In contrast, if the radiologist-specific effect variability depends on *X*, the marginal odds ratio can be either attenuated or increased relative to the conditional odds ratio. In some cases, the marginal effect can even be in the opposite direction as the conditional effect. For example, when the conditional odds ratio is 2.00, the overall baseline mean is 0.10, and the random effects standard deviation is 2.00 when *X*=0 and 0.50 when *X*=1, then the marginal odds ratio is 0.94. Last, it is also important to note that if a covariate has no conditional effect (*i.e*., the conditional odds ratio is 1.00), the marginal odds ratio could be different from 1.00 if the variability of the radiologist-specific effect depends on *X*. In other words, if high-volume radiologists have the same conditional performance as low-volume radiologists, but high-volume radiologists are less variable in their interpretations, they will have a larger marginal performance than low-volume radiologists for performance measures with means above 50%.

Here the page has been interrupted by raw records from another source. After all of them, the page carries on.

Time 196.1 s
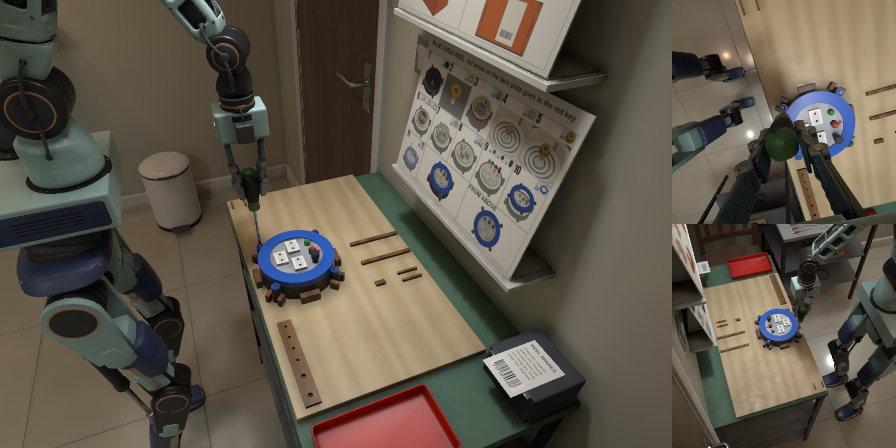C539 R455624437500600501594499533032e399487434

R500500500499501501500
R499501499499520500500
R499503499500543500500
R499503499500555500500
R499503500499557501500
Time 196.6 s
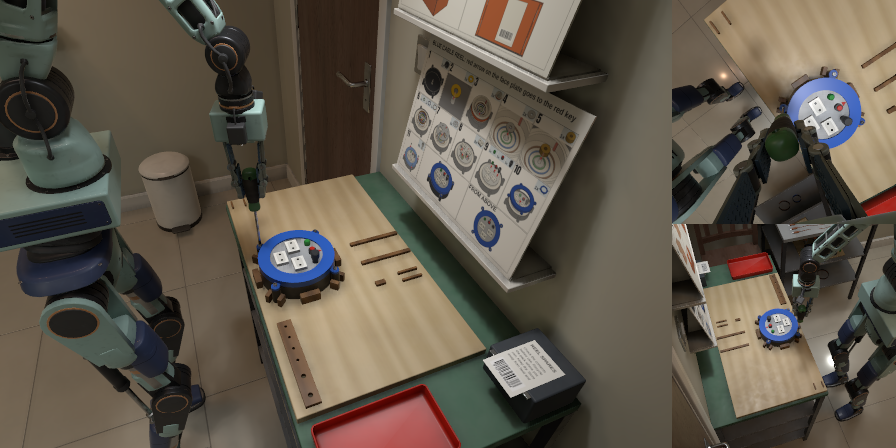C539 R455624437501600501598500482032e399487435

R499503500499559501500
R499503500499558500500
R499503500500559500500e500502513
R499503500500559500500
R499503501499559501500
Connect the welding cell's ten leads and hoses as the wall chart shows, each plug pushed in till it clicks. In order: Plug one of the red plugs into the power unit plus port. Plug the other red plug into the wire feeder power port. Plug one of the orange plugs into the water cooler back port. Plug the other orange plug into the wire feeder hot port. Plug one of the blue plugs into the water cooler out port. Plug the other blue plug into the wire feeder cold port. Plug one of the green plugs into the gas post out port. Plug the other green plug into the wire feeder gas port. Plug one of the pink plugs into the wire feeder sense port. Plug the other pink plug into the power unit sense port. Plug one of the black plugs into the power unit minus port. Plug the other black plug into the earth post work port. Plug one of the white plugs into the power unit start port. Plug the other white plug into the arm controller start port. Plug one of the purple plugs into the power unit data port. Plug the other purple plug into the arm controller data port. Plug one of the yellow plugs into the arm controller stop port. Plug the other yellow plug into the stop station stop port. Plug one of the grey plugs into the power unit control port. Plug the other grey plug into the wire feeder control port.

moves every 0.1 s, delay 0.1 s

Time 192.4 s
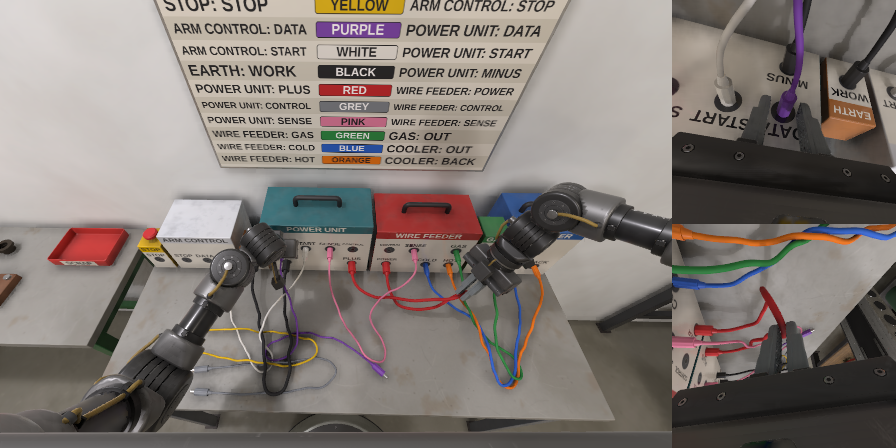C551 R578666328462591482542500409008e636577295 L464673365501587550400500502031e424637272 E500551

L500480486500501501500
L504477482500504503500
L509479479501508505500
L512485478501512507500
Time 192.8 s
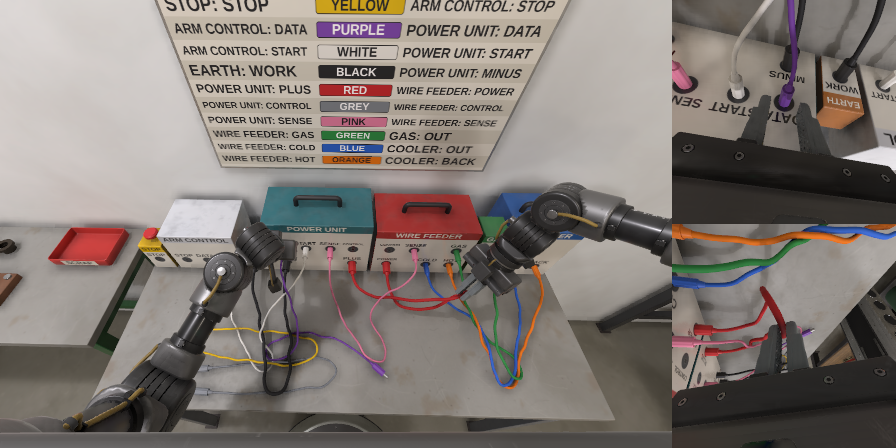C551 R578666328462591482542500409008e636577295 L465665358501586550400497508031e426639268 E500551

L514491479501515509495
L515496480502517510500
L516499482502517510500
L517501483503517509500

For binary covariates, differences between the numerical values of the conditional and marginal parameters do not depend on the covariate distribution (

*i.e*., the prevalence of the binary covariate). While we have focused here on a binary covariate, for continuous covariates the differences between the two parameters may depend on the covariate distribution, in addition to the factors considered in . In addition, in the case of a continuous covariate, it is important to note that both the marginal and conditional effects of that covariate will not be linear on the same scale (

*e.g*., logit), unless the random effects are assumed to follow a specific distribution called a bridge distribution (

33,

34).

Implications for science

Given the possible differences in the magnitude and direction of the conditional and marginal effects, it is important to consider carefully whether inference should be made at the radiologist or population level before analyzing clustered data with nonlinear regression models. For instance, the question of whether interpretive volume influences radiologists’ interpretive performance can be thought of in two ways. First, we may be interested in whether the sensitivity and specificity of mammography examinations interpreted by high-volume radiologists in the United States are better than these performance measures for mammography examinations interpreted by low-volume radiologists. This is a population-level question comparing the performance of mammography examinations interpreted by two different types of radiologists. In contrast, we may want to know whether an individual radiologist’s interpretive performance improves when his or her interpretive volume increases, controlling for other traits of that radiologist that influence performance. This is a radiologist-specific question that examines changes in an individual’s performance when one condition is changed but everything else about that radiologist remains constant. Both questions may be of interest, for example, to policy makers considering whether to increase the current interpretive volume requirements for certification. If the current requirement of ≥960 mammograms over the prior 2 years was increased to 2,000 mammograms, radiologists with 2-year volumes below 2,000 would have to either (a) stop interpreting mammography, leaving these mammograms to be interpreted by the group of remaining high-volume radiologists (the effect of this on the performance of mammography in the United States is estimated from the marginal model) or (b) increase their annual volume to meet the new guidelines (the effect of this on an individual radiologists-performance is estimated from the conditional model).